The big question I‘ve always heard about pairing is “Doesn‘t that mean each task will take twice the man hours?“. I‘ve seen the research that indicates this just isn‘t true. And now I‘ve experienced and measured it on a real project. We‘ve actually measured iterations where we do pairing against those where we don‘t. We saw no drop in per programmmer velocity. What that means is you really done get twice as much done together as separately. There is no “pair programming penalty“.
Ok, fine, this would mean pairing or not pairing makes no noticable speed difference overall. But this would ignore the quality difference. I ran up against this today in some code that had not been done in pair compared with code that had. It wasn‘t fun. The quality difference was astonishing. It‘s harder to measure design quality of course, but it‘s easy to spot when you see it.

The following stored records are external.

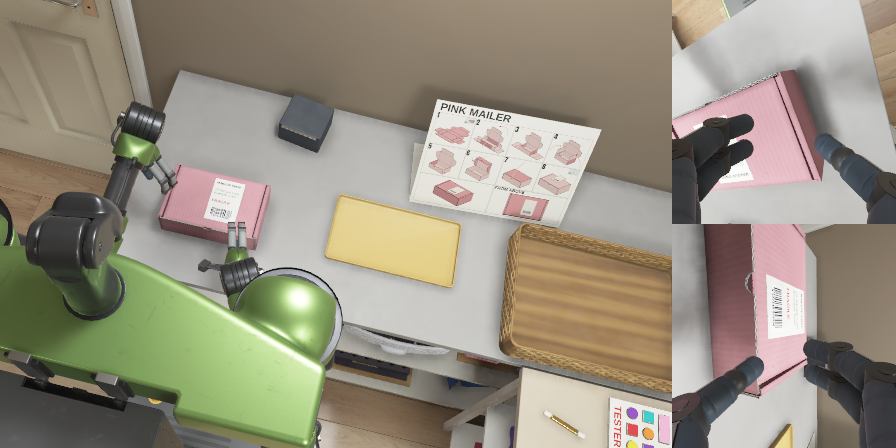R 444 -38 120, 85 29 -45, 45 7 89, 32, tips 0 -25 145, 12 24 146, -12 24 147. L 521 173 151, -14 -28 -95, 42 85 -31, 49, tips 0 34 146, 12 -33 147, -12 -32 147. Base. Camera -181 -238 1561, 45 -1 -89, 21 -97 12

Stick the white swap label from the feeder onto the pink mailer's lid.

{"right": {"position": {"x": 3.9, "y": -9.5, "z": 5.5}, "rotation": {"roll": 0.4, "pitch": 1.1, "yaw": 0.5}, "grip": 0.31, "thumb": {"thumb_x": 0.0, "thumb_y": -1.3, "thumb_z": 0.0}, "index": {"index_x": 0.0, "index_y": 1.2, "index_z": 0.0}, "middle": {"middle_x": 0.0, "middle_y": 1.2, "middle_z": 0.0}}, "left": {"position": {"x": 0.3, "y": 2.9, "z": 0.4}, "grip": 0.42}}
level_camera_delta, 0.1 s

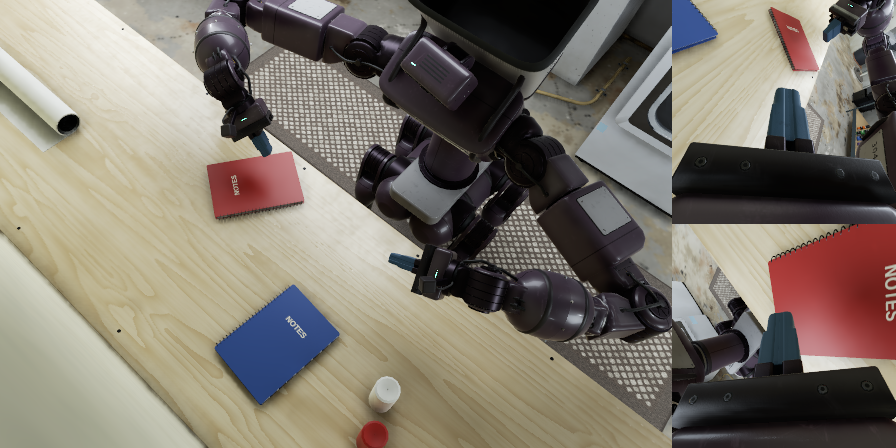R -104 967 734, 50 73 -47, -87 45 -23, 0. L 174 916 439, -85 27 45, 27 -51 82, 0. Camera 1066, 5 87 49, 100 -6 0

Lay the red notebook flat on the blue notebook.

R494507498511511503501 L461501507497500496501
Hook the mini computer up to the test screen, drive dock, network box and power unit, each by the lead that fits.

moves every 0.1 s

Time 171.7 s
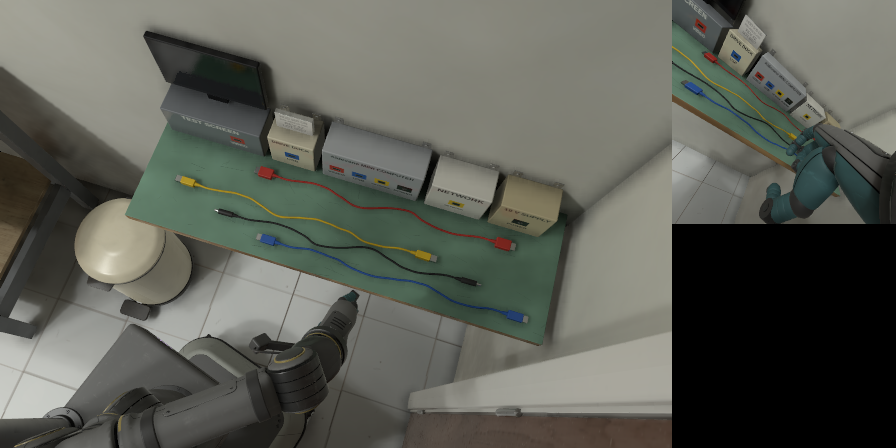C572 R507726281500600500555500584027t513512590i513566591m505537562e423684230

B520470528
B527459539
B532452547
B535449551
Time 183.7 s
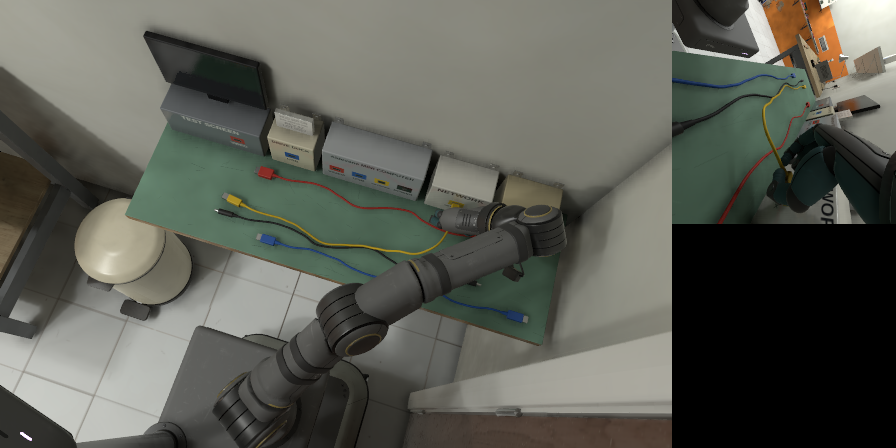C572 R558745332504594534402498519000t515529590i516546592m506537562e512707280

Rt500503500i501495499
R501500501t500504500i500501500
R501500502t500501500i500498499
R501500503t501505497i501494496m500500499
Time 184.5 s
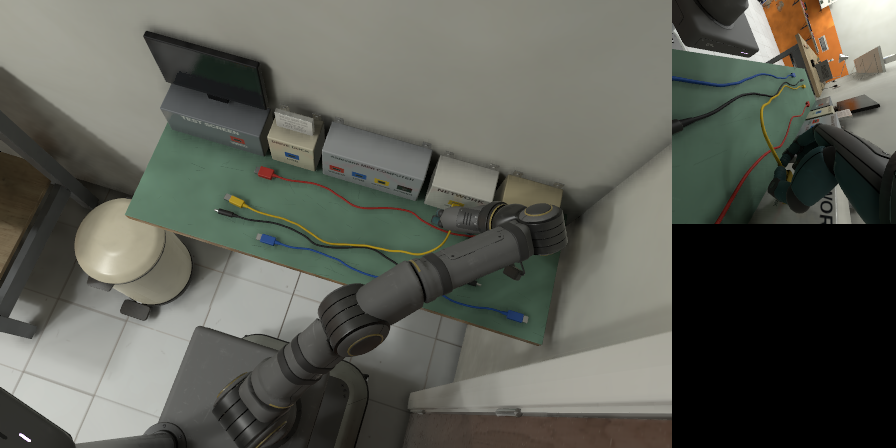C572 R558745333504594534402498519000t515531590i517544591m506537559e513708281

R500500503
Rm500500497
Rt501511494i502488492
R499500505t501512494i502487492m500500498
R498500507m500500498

So when will this, like other XP best practices, “catch on” for real? Soon, I hope.
Thursday, July 13, 2006
So I‘ve had 2 “media events” here recently. Not long ago my tech talk came out on TSSJS. And here today I found a recording of my JavaOne presentation. Listening to yourself is wierd. Watching yourself is even wierder. I couldn‘t even bring myself to watch all of the TSS interview, I made other people watch it for me. I don‘t know why, it was just too strange. I kept wanting to tell myself “Quit saying ‘ya know‘ so much“ or “Man my face looks fat!”.